Même si les consommateurs souhaitent une avancée de la technologie, plusieurs recherchent le contact humain. Plus de 80 % des gens sondés jugent qu’il reste très important de pouvoir demander de l’aide au besoin au boucher, poissonnier ou boulanger. Humaniser le rapport entre l’épicier et le client représente l’arme de choix pour les détaillants désireux de fidéliser leur clientèle. Alors la technologie fonctionne pour les transactions prévisibles, monotones et sans conséquence, mais l’assistance humaine se distingue pour le client durant les moments d’égarement.

Une autre nuance intéressante se situe entre les citadins des grands centres et les ruraux en région.

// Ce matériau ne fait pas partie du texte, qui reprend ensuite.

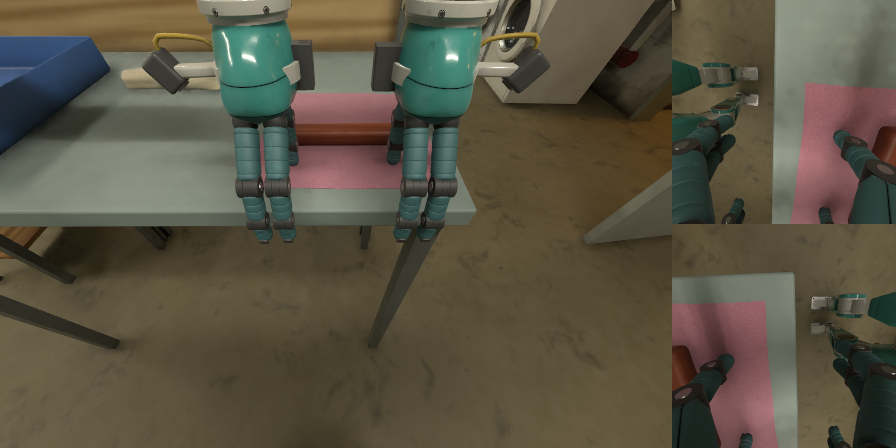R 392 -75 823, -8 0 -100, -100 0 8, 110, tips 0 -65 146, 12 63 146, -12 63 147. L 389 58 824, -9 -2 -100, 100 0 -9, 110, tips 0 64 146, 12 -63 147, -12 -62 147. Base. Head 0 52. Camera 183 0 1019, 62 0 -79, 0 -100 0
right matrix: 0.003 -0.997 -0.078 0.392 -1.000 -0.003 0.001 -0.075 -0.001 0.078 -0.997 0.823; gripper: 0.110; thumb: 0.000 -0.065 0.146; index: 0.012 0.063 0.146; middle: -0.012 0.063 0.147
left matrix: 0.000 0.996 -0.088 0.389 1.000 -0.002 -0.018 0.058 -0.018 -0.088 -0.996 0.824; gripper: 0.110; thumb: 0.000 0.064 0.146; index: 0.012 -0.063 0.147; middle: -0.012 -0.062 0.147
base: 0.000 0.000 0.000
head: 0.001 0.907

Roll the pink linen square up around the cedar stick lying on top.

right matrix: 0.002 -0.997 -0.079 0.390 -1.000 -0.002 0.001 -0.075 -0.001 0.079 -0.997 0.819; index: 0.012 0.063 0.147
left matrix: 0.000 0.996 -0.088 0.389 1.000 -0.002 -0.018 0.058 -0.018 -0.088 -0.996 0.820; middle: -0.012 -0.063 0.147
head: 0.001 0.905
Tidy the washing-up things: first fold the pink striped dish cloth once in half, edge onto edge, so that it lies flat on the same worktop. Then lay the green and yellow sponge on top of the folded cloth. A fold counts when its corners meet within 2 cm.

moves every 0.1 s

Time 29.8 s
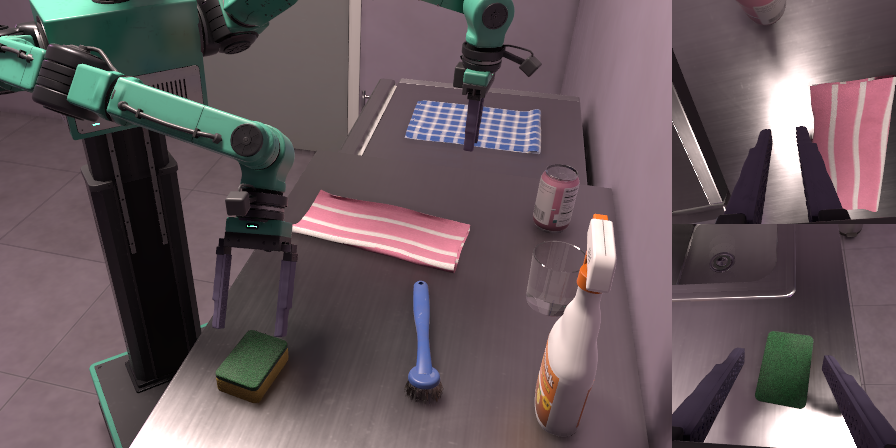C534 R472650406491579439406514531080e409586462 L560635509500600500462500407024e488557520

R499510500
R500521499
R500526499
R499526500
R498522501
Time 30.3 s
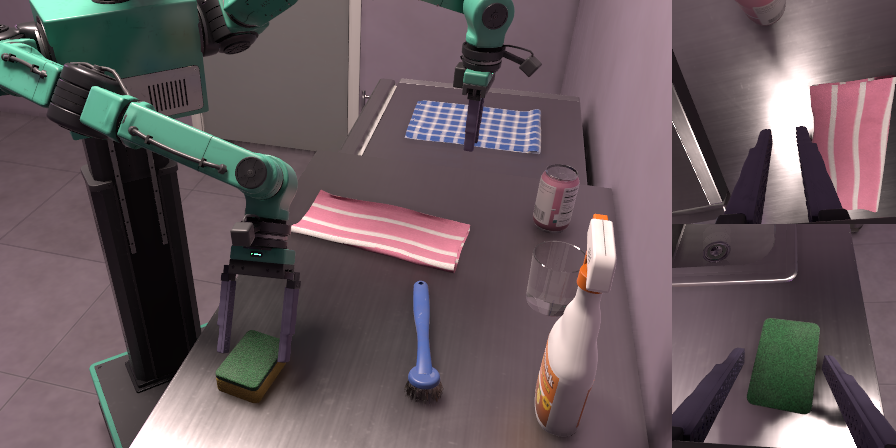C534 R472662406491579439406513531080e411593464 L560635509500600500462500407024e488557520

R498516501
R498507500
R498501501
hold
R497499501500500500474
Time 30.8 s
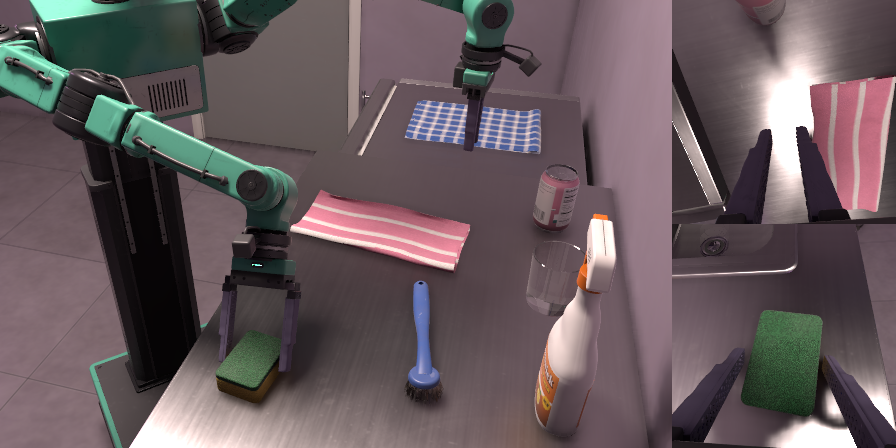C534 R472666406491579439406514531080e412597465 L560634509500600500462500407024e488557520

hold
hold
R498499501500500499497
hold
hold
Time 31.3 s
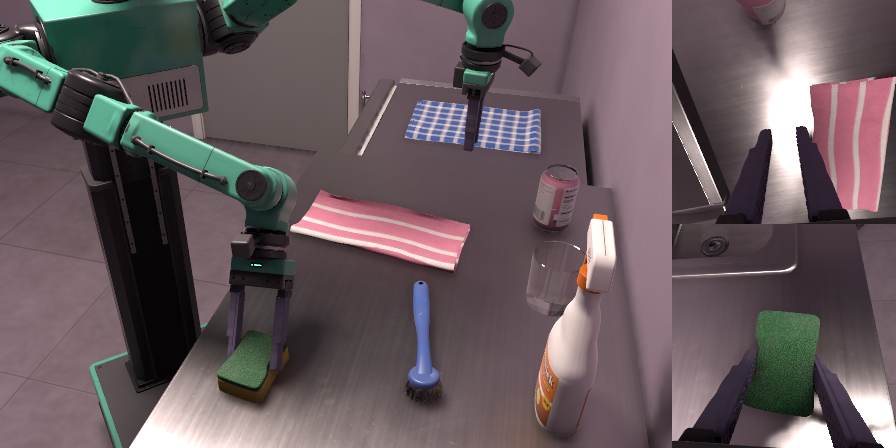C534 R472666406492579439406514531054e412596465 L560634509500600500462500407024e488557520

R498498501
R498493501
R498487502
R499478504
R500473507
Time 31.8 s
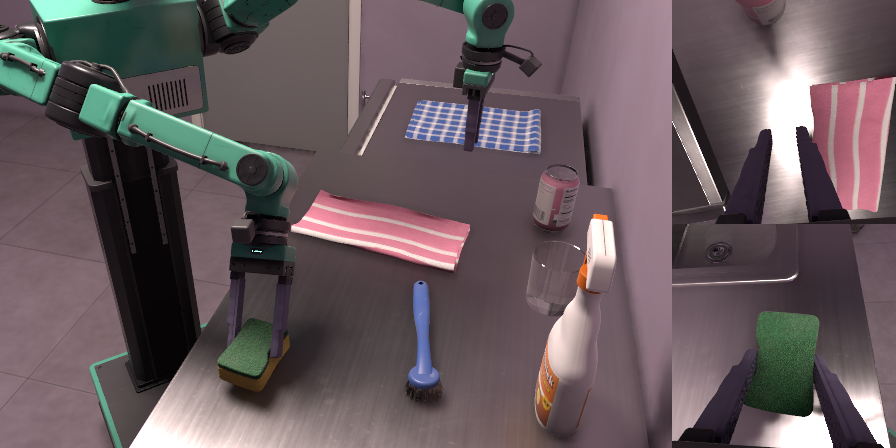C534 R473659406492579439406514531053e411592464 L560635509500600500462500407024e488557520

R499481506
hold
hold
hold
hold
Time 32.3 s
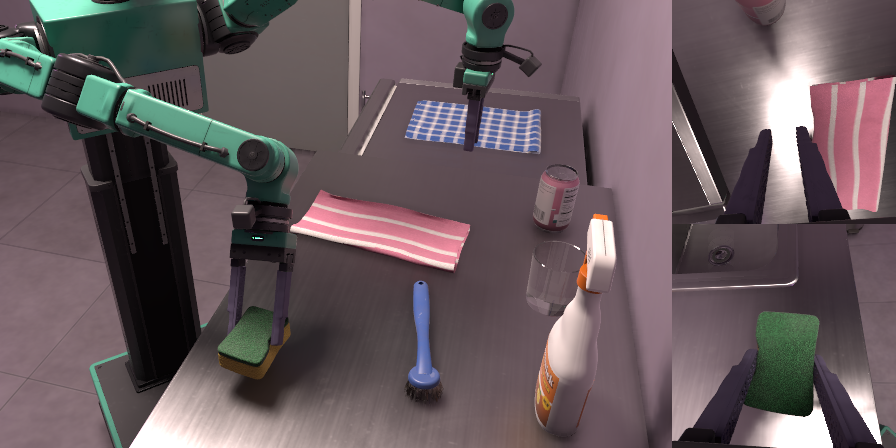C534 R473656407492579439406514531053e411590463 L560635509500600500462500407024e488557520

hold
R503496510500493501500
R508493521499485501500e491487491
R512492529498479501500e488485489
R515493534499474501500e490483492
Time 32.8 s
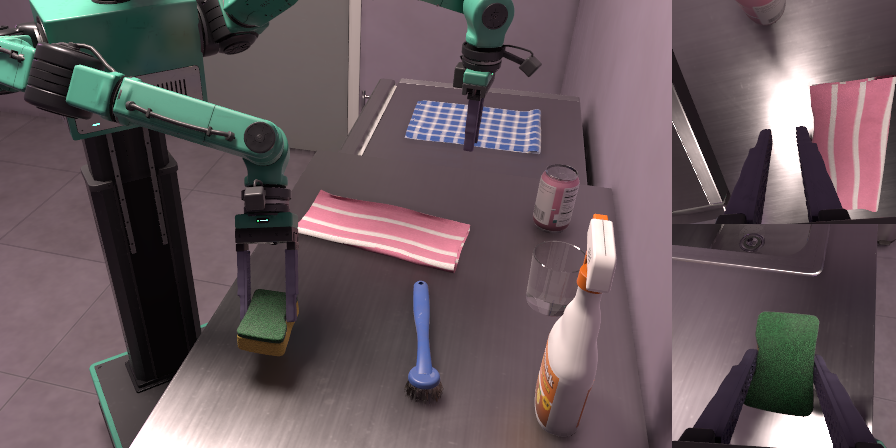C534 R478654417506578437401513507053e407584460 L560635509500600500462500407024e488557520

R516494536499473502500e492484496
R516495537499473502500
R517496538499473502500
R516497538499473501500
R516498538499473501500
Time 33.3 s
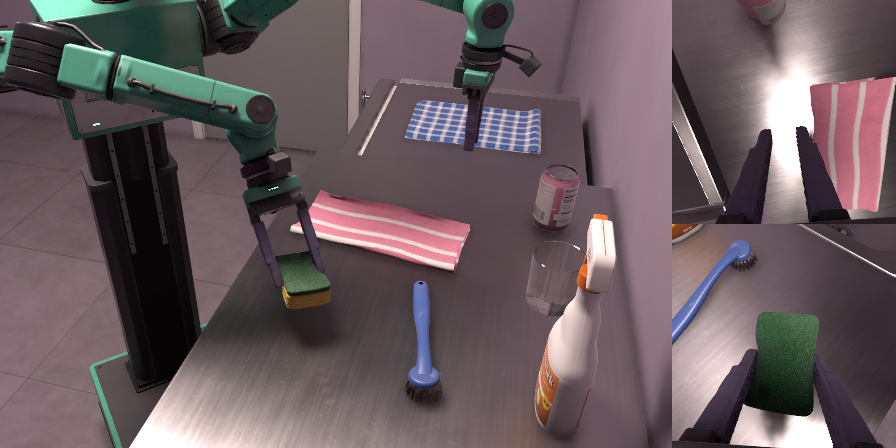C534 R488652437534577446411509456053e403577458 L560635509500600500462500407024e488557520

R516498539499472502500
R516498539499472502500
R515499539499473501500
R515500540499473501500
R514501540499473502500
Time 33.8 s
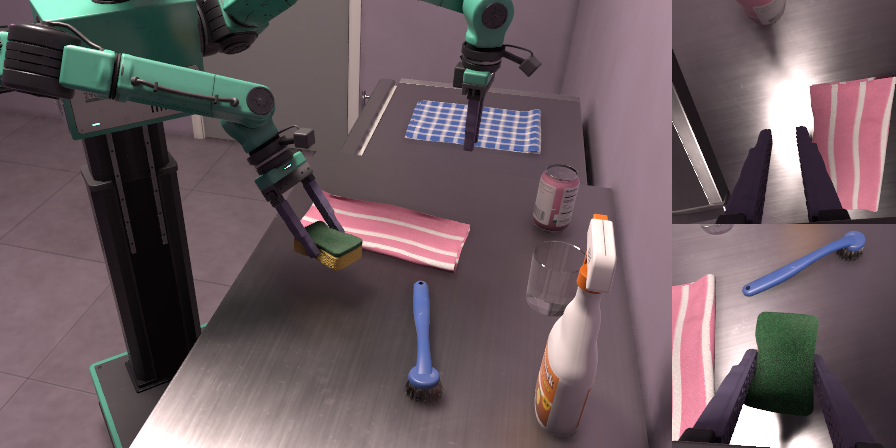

Par exemple, certains consommateurs urbains visiteront le même magasin plusieurs fois par semaine, comportement que l’on voit rarement en milieu rural. L’achat local semble aussi un facteur qui divise les régions des grands centres. Les citadins sentent le besoin de se rapprocher des campagnes en recherchant des produits de chez nous, cela va de soi. En milieu rural, la campagne étant une réalité quotidienne ou presque, le prix passe avant tout malgré leur volonté honnête de vouloir prioriser les produits locaux.

Le constat important que l’on peut tirer de cette étude se résume à proposer des services personnalisés sur mesure tout en offrant quelque chose d’unique. À ce chapitre, les détaillants spécialisés ainsi que les propriétaires opérants démontrent possiblement une longueur d’avance sur les autres car leur emphase pour l’offre est très localisée. Les magasins issus des grandes chaînes peuvent le faire, mais ils sont rarement aussi bien outillés que les détaillants indépendants. Humaniser l’expérience n’est pas une mince tâche. Il faut du temps pour se préoccuper avant tout d’un consommateur qui recherche quelque chose d’inhabituel et d’exceptionnel.

D’ailleurs, l’étude nous révèle aussi que le plus grand nombre de consommateurs enclins à acheter de nouveaux produits pour la première fois se retrouve au Québec. Alors, offrons la chance aux Québécois de découvrir chaque jour de nouveaux produits.